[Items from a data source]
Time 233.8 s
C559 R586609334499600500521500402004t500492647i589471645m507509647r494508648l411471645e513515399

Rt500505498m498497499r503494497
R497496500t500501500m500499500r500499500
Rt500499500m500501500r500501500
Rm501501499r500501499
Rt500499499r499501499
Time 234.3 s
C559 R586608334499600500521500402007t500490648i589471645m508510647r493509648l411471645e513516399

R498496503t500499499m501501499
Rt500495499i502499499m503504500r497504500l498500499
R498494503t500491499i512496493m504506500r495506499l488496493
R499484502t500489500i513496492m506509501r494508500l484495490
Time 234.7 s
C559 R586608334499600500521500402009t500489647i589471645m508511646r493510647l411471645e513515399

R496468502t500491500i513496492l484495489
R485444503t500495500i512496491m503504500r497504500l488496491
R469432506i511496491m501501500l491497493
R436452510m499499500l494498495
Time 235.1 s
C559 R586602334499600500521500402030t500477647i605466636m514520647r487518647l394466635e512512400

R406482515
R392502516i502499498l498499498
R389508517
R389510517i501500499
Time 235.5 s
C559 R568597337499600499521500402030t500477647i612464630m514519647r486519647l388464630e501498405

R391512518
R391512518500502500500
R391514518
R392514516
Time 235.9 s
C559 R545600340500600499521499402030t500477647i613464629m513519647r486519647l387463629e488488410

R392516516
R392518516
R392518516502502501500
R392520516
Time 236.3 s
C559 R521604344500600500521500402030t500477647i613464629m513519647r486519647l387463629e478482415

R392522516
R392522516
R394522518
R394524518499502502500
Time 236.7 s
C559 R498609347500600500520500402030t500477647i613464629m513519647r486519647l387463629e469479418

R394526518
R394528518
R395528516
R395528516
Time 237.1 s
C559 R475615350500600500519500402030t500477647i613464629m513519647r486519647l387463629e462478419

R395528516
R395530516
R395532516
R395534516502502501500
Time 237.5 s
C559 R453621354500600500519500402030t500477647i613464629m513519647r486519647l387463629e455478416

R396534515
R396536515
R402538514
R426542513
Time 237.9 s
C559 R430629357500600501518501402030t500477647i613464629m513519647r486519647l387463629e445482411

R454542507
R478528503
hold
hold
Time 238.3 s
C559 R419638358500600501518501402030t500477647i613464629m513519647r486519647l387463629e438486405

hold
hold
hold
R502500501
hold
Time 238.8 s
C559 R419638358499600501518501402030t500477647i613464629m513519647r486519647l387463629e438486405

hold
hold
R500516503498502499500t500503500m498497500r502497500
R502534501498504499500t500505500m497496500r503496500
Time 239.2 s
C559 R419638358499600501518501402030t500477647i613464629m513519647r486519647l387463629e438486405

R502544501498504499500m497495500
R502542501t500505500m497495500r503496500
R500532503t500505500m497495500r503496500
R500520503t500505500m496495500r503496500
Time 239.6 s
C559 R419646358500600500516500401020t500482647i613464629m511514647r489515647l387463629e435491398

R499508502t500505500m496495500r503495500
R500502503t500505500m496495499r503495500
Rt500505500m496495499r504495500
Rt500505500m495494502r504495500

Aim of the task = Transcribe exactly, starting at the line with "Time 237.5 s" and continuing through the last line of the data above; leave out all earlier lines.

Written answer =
Time 237.5 s
C559 R453621354500600500519500402030t500477647i613464629m513519647r486519647l387463629e455478416

R396534515
R396536515
R402538514
R426542513
Time 237.9 s
C559 R430629357500600501518501402030t500477647i613464629m513519647r486519647l387463629e445482411

R454542507
R478528503
hold
hold
Time 238.3 s
C559 R419638358500600501518501402030t500477647i613464629m513519647r486519647l387463629e438486405

hold
hold
hold
R502500501
hold
Time 238.8 s
C559 R419638358499600501518501402030t500477647i613464629m513519647r486519647l387463629e438486405

hold
hold
R500516503498502499500t500503500m498497500r502497500
R502534501498504499500t500505500m497496500r503496500
Time 239.2 s
C559 R419638358499600501518501402030t500477647i613464629m513519647r486519647l387463629e438486405

R502544501498504499500m497495500
R502542501t500505500m497495500r503496500
R500532503t500505500m497495500r503496500
R500520503t500505500m496495500r503496500
Time 239.6 s
C559 R419646358500600500516500401020t500482647i613464629m511514647r489515647l387463629e435491398

R499508502t500505500m496495500r503495500
R500502503t500505500m496495499r503495500
Rt500505500m496495499r504495500
Rt500505500m495494502r504495500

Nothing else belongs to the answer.